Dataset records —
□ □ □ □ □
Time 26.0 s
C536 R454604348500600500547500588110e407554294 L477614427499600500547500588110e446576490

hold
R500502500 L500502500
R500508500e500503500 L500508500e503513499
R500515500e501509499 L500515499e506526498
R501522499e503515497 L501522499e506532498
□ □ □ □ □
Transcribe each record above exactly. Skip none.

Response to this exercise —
Time 26.0 s
C536 R454604348500600500547500588110e407554294 L477614427499600500547500588110e446576490

hold
R500502500 L500502500
R500508500e500503500 L500508500e503513499
R500515500e501509499 L500515499e506526498
R501522499e503515497 L501522499e506532498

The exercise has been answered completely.